1. Lower corner of screen has the words "Etch-a-sketch" on it.
2. It's celebrity spokesman is that "Hey Vern!" guy.
3. In order to start it you need some jumper cables and a friend's car.
4. It's slogan is "Pentium: redefining mathematics".
5. The "quick reference" manual is 120 pages long.
6. Whenever you turn it on, all the dogs in your neighborhood start howling.
7. The screen often displays the message, "Ain't it break time yet?"
8. The manual contains only one sentence: "Good Luck!"
9. The only chip inside is a Dorito.
10. You've decided that your computer is an excellent addition to your fabulous paperweight collection.
 

Mike Tyson's Computer

Did you hear about the new Mike Tyson Computer?
It has two bytes and no memory.

 

Battle of the Engineers

Three engineers were in the bathroom standing at the urinals. The first engineer finished and walked over to the sink to wash his hands. He then proceeded to dry his hands very carefully. He used paper towel after paper towel and ensured that every single spot of water on his hands was dried. Turning to the other two engineers, he said, "At Hewlett Packard, we are trained to be extremely thorough."
The second engineer finished his task at the urinal and he proceeded to wash his hands. He used a single paper towel and made sure that he dried his hands using every available portion of the paper towel. He turned and said, "At Lockheed-Martin, not only are we trained to be extremely thorough, but we are also trained to be extremely efficient."

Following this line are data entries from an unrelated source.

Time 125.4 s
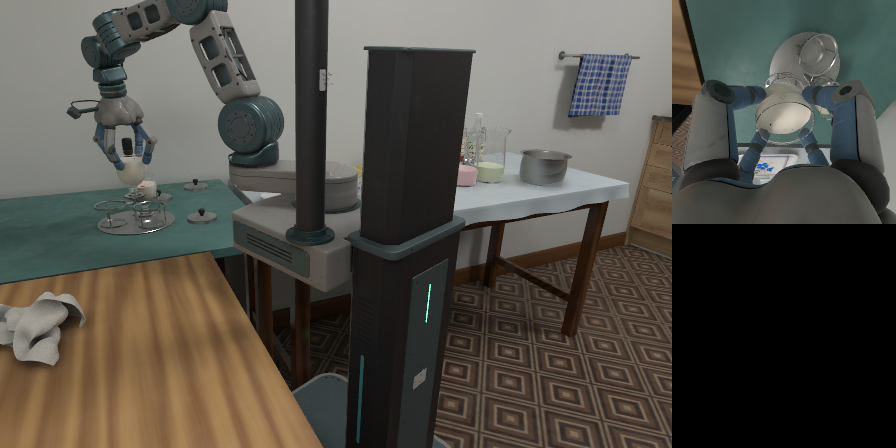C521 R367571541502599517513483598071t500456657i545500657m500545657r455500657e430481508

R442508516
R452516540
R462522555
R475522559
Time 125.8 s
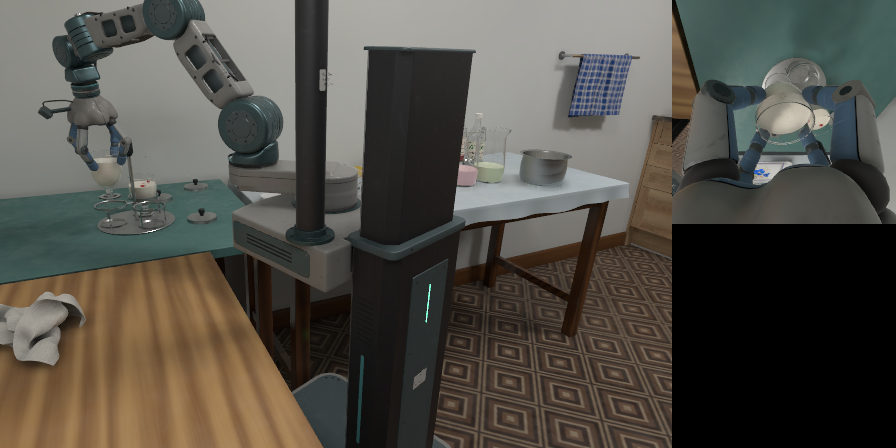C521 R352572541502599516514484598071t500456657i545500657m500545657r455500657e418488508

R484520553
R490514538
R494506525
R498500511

The third engineer finished and walked straight for the door, shouting over his shoulder, "At Apple Computer, Inc. we don't pee on our hands."

 

Beer for Geeks

DOS Beer: Requires you to use your own can opener, and requires you to read the directions carefully before opening the can. Originally only came in an 8-oz can, but now comes in a 16-oz can. However, the can is divided into 8 compartments of 2-oz each, which have to be accessed separately. Soon to be discontinued, although a lot of people are going to keep drinking it after it's no longer available.
MAC Beer: At first, came only in a 16-oz can, but now comes in a 32-oz can. Considered by many to be a "light" beer. All the cans look identical. When you take one from the fridge, it opens itself. The ingredients list is not on the can. If you call to ask about the ingredients, you are told that "you don't need to know." A notice on the side reminds you to drag your empties to the wastebin.

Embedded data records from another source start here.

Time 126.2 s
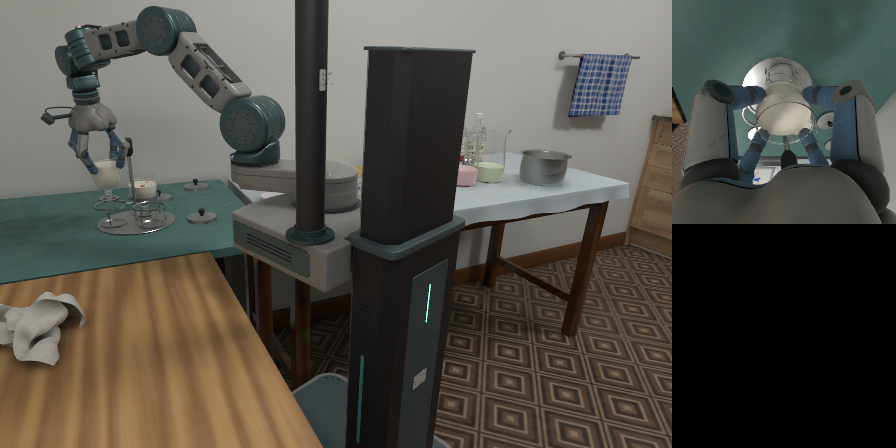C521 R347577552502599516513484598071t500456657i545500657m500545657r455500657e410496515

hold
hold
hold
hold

Windows 95 Beer: The world's most popular beer. Comes in a 16-oz can that looks a lot like Mac Beer's. Requires that you already own a DOS Beer. Claims that it allows you to drink several DOS Beers simultaneously, but in reality you can only drink a few of them, very slowly, especially slowly if you are drinking the Windows Beer at the same time. Sometimes, for no apparent reason, a can of Windows Beer will explode when you open it.

Windows 98 Beer: See Windows 95 beer above. About the same but Windows 98 beer creates less gas and makes you crash less.

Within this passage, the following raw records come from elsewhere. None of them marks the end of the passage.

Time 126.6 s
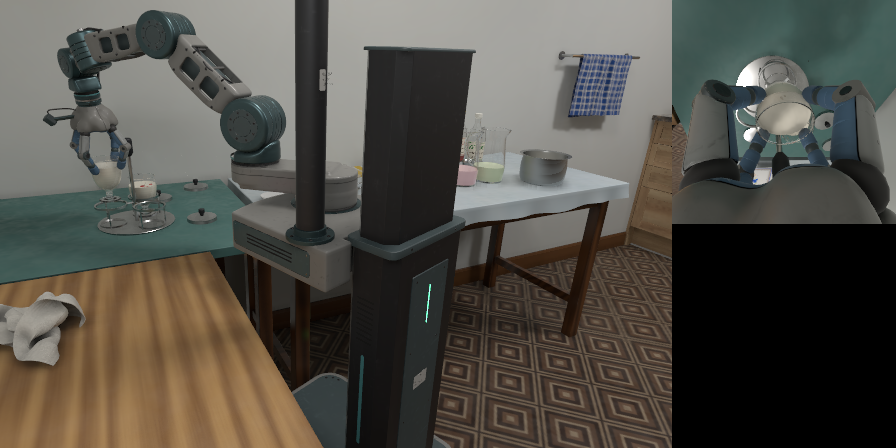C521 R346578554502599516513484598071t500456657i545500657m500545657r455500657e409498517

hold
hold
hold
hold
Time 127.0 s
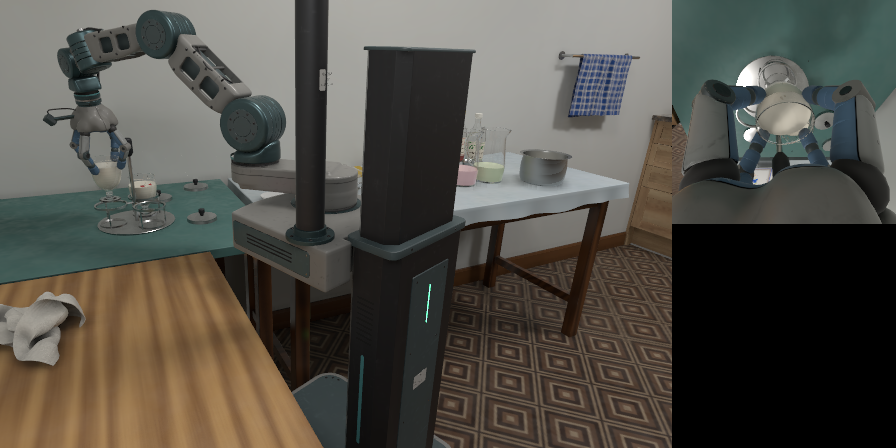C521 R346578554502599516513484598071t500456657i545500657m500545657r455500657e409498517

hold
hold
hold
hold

Windows 2000 Beer: A new beer on the market. A lot of people have taste tested it and claim it's wonderful. The can looks like Mac and OS/2 Beer's can, but tastes like Windows 95/98 Beer. It comes in 32-oz cans, but when you look inside, the cans only have 16-oz of beer in them. Most people will probably keep drinking Windows 95/98 Beer until their friends try Windows 2000 Beer and say they like it. The ingredients list, when you look at the small print, has some of the same ingredients that come in DOS and Mac Beer, even though the manufacturer claims that this is an entirely new brew.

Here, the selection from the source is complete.